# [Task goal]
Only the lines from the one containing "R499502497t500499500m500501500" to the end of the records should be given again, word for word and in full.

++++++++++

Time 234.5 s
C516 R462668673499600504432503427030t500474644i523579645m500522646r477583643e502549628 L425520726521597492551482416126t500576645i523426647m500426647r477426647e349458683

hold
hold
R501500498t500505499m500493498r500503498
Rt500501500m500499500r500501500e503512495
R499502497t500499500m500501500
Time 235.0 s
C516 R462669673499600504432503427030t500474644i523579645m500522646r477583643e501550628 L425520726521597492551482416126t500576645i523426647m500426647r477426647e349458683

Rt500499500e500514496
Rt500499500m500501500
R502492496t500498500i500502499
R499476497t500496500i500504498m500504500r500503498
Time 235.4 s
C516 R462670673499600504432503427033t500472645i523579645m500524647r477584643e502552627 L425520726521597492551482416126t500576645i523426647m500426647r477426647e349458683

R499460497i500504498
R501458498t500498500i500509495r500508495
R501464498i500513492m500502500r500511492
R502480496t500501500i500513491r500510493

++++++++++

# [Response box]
R499502497t500499500m500501500
Time 235.0 s
C516 R462669673499600504432503427030t500474644i523579645m500522646r477583643e501550628 L425520726521597492551482416126t500576645i523426647m500426647r477426647e349458683

Rt500499500e500514496
Rt500499500m500501500
R502492496t500498500i500502499
R499476497t500496500i500504498m500504500r500503498
Time 235.4 s
C516 R462670673499600504432503427033t500472645i523579645m500524647r477584643e502552627 L425520726521597492551482416126t500576645i523426647m500426647r477426647e349458683

R499460497i500504498
R501458498t500498500i500509495r500508495
R501464498i500513492m500502500r500511492
R502480496t500501500i500513491r500510493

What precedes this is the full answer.